Researchers at University of California San Diego School of Medicine have discovered one way in which SARS-CoV-2, the coronavirus that causes COVID-19, hijacks human cell machinery to blunt the immune response, allowing it to establish infection, replicate and cause disease.
In short, the virus’ genome gets tagged with a special marker by a human enzyme that tells the immune system to stand down, while at the same time ramping up production of the surface proteins that SARS-CoV-2 uses as a “doorknob” to enter cells.
The study, published April 22, 2021 in Cell Reports, helps lay the groundwork for new anti-viral immunotherapies — treatments that work by boosting a patient’s immune system, rather than directly killing the virus.
“It’s very smart of this virus to use host machinery to simultaneously go into stealth mode and get inside more cells,” said Tariq Rana, PhD, professor and chief of the Division of Genetics in the Department of Pediatrics at UC San Diego School of Medicine and Moores Cancer Center. “The more we know about how the virus establishes itself in the body, the better equipped we are to disrupt it.”

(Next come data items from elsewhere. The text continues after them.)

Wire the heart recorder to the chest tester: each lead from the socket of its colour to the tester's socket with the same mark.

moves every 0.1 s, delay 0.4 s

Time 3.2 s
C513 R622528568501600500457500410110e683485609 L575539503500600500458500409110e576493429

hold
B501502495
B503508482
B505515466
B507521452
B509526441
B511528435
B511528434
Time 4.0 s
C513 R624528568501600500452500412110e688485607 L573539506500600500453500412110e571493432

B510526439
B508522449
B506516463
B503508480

In human cells, genes (DNA) are transcribed into RNA, which is then translated into proteins, the molecules that make up the majority of cells. But it’s not always so straightforward. Cells can chemically modify RNA to influence protein production. One of these modifications is the addition of methyl groups to adenosine, one of the building blocks that make up RNA. Known as N6-methyladenosine (m6A), this modification is common in humans and other organisms, including viruses.
In contrast to humans, the entire genomes of some viruses, including SARS-CoV-2, are made up of RNA instead of DNA. And rather than carry around the machinery to translate that into proteins, the coronavirus gets human cells to do the work.

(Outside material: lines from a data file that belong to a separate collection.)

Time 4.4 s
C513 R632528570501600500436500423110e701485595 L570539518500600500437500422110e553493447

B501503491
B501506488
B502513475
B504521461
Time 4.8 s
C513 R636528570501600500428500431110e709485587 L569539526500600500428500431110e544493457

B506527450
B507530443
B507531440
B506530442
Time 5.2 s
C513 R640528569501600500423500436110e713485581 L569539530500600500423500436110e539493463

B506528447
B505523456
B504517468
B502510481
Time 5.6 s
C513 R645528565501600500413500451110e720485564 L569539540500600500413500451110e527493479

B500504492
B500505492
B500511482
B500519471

Rana and his team previously discovered that m6A plays an important role in HIV and Zika virus infections. In their latest study, the researchers discovered that the human enzyme METTL3 adds methyl groups to introduce m6A in SARS-CoV-2’s RNA. That modification prevents the virus’ RNA from triggering inflammatory molecules known as cytokines. To the team’s surprise, METTL3’s activity also led to increased expression of pro-viral genes — those that encode proteins needed for SARS-CoV-2 replication and survival, such as ACE2, the cell surface receptor that the virus uses to enter human cells.
“It remains to be seen why our cells help the virus out like this,” Rana said.
When the team removed METTL3 from cells in the laboratory, using gene silencing or other methods, they saw the reverse — a pro-inflammatory molecule known as RIG1 binds the viral RNA, more inflammatory cytokines were produced, and pro-viral genes were inhibited. Ultimately, inhibiting METTL3 suppressed viral replication.
To see how this mechanism plays out in the real world, the team compared post-mortem lung samples from COVID-19 patients and healthy lung biopsies. In patients who had died from severe COVID-19, the team found, METTL3 expression was lower and inflammatory genes were elevated. That makes sense in later stages of COVID-19, Rana said, because cytokine storm — the excessive activation of the patient’s own immune system — is known to worsen the disease.
“It’s like there are two phases of the infection — in the first, the virus needs METTL3 to help it evade the immune response,” he said, “but in the second phase, once the virus is replicating like crazy, it’s better to downregulate METTL3.”
Rana’s team is now validating their findings in animal models, and developing METTL3 inhibitors to test as potential experimental therapies for COVID-19.
“We hope that by manipulating m6A levels in the virus, we might be able to time the innate immune response in a way that benefits patients with COVID19, especially for the mild or moderate patients who haven’t developed cytokine storm,” Rana said. “The challenge is that cells have many other enzymes like METTL3, known as methyltransferases, so inhibiting it would need to be done very specifically, at a specific time.”
Co-authors of the study include: Na Li, Hui Hui, Bill Bray, Rob Knight, Davey Smith, Aaron F. Carlin, UC San Diego; Gwendolyn Michelle Gonzalez, Yinsheng Wang, UC Riverside; Mark Zeller, Kristian G. Anderson, Scripps Research.
Funding for this research came, in part, from the National Institutes of Health (grants K08 AI130381, CA177322, DA039562, DA046171 and AI125103), Burroughs Wellcome Fund USA and John and Mary Tu Foundation.
Disclosure: Tariq Rana is a founder of ViRx Pharmaceuticals and has an equity interest in the company. The terms of this arrangement have been reviewed and approved by the University of California San Diego in accordance with its conflict of interest policies.